Is this quantum mechanics? I couldn't understand it but I was shocked.

If you know a little about fluid mechanics, you will know that this field is known for being "difficult", and some of the principles are plausible, unconcerned, and explained in a variety of ways, and the vast majority of people who study this field may find it difficult to obtain significant results.

Physicist Werner Heisenberg once said, "When I meet God, I ask Him two questions: Why is there a theory of relativity?" Why turbulence? I think God may only be able to answer the first question."

40 years ago, physicist Richard Feynman added, "If you think you know quantum mechanics, then you don't understand quantum mechanics." It's a subject that challenges intuition and sometimes leaves even the physicists who study it stunned.

So what would be the result if fluids were studied in the field of quantum mechanics?

A group of MIT researchers did.

In quantum mechanics there is a concept called "Bose-Einstein condensed matter" that can be produced by quantum gases under weightless conditions. Scientists hope to use this ultra-low temperature quantum gas under zero gravity to develop high-precision measuring instruments such as atomic interferometers for measuring the earth's gravitational field.

Recently, a related study from MIT appeared in the journal Nature.

MIT scientists have created quantum tornadoes

Thesis Link:

In this study, the authors first stretched the "Bose-Einstein condensate" into a slender strip, and then rotated the thin strip until the thin strip ruptured. The result of these operations is a series of sub-vortexes, each of which is a miniature version of the female vortex.

MIT scientists have created quantum tornadoes

These spinning quantum clouds (quantum tornadoes) are reminiscent of phenomena in the classical world as we're familiar, such as the Kelvin-Helmholtz cloud, which looks like periodic repetitive jagged cartoon waves.

MIT scientists have created quantum tornadoes

However, the conditions for making quantum cloud vortexes are very demanding, requiring a lot of laboratory equipment and reducing atmospheric wind shear. Martin Zwierlein, a professor of physics at MIT, said, "We start with the Bose-Einstein condensate, where 1 million sodium atoms share the same quantum mechanical wave function."

The same mechanism of confining the gas to an atomic trap composed of a laser beam allows the researchers to squeeze it and then spin it like a propeller. "We know the direction we're pushing, we're seeing the gas getting longer," he said. If I rotate a drop of water in the same way, the same thing happens – the drop of water stretches as it spins."

What they actually saw was the shadow cast by sodium atoms as they fluoresced under laser irradiation, a technique known as absorption imaging.

At a specific rotational speed, the quantum gas splits into small clouds. "It creates some interesting fluctuations — we call flaky — and then it gets more extreme." We see how this gas "crystallizes" in a string of droplets – eight droplets in the last photo.

Since two-dimensional crystals can be obtained, why settle for one-dimensional crystals? In fact, the researchers say they have done this in unpublished studies.

Previous theories have predicted that rotating quantum gases will split into small pieces — that is, one can infer this from early theoretical work.

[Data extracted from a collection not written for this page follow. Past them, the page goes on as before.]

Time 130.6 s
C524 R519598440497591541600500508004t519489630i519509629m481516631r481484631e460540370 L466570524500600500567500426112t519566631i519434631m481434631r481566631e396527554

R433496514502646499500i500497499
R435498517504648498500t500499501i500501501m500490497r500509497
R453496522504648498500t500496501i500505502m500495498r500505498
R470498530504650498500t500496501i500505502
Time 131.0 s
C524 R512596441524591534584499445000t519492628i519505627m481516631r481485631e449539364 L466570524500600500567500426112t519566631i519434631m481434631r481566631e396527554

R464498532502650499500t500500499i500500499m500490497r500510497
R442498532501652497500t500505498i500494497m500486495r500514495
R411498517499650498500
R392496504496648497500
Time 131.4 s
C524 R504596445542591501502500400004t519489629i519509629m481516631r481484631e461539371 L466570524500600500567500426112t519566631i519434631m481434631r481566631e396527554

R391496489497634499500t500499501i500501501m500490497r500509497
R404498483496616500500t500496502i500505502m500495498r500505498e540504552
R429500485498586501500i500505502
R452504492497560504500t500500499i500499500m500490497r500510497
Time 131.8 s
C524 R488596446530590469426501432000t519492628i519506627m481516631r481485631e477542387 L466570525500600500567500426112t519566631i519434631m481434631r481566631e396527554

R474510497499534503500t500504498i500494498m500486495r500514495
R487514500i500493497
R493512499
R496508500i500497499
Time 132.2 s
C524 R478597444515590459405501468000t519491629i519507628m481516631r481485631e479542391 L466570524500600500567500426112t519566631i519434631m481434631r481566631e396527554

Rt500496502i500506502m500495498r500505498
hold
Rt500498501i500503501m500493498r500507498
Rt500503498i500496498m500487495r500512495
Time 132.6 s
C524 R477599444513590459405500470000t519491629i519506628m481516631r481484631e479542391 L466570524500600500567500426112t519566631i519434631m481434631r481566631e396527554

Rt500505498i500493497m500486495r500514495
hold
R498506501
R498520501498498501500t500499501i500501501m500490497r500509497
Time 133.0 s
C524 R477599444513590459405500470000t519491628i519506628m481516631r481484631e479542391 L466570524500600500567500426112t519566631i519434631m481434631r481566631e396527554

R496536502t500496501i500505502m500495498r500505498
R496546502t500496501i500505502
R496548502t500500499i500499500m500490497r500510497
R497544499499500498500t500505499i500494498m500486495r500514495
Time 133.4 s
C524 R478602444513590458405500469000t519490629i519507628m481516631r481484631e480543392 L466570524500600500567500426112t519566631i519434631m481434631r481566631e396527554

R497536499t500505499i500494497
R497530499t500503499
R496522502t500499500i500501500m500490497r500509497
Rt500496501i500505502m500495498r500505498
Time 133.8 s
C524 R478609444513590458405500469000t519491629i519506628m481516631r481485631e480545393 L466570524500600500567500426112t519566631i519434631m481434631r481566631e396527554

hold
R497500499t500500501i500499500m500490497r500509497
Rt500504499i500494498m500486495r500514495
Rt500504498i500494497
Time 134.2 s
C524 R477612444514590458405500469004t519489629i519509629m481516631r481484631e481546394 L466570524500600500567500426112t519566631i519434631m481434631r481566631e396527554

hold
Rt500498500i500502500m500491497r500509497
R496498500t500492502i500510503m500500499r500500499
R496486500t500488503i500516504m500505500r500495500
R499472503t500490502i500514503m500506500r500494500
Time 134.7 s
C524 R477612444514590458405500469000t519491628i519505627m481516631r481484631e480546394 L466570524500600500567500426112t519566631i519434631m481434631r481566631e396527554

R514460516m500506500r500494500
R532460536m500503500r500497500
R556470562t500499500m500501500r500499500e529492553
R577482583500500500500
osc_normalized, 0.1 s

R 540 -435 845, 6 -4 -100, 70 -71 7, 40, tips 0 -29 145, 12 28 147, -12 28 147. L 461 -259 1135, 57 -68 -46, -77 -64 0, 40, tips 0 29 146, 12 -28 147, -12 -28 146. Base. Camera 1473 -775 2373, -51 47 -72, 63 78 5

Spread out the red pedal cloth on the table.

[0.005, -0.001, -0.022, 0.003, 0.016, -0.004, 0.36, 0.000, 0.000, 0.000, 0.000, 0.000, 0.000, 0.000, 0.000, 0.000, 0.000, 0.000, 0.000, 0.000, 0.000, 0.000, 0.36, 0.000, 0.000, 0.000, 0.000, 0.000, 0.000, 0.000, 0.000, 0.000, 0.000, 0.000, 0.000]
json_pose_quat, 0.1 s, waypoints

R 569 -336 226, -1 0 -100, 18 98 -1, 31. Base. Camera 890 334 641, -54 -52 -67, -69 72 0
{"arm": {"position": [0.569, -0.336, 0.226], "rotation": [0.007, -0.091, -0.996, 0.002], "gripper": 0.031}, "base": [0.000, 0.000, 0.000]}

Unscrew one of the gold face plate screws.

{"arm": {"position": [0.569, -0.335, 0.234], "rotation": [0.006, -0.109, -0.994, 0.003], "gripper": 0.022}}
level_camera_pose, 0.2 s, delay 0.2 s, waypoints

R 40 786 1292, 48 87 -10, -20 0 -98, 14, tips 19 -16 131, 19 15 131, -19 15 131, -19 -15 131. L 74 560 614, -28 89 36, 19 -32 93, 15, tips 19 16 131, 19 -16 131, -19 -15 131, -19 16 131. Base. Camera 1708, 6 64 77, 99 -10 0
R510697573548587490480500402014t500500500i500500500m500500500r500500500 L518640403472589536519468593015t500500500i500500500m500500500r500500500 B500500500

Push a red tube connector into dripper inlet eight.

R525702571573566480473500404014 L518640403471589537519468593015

MIT scientists have created quantum tornadoes

But Zwierlein said they hadn't noticed the paper before. In most of the retraction of one of the images, the crystal form is clearly visible. In a quantum fluid you can see two connections, or bridges, instead of a large hole we've seen in the water, and the quantum fluid has a whole string of quantized swirls. In most of the images, the MIT researchers found many of these small hole-like patterns, which are linked together in a regular repetitive manner.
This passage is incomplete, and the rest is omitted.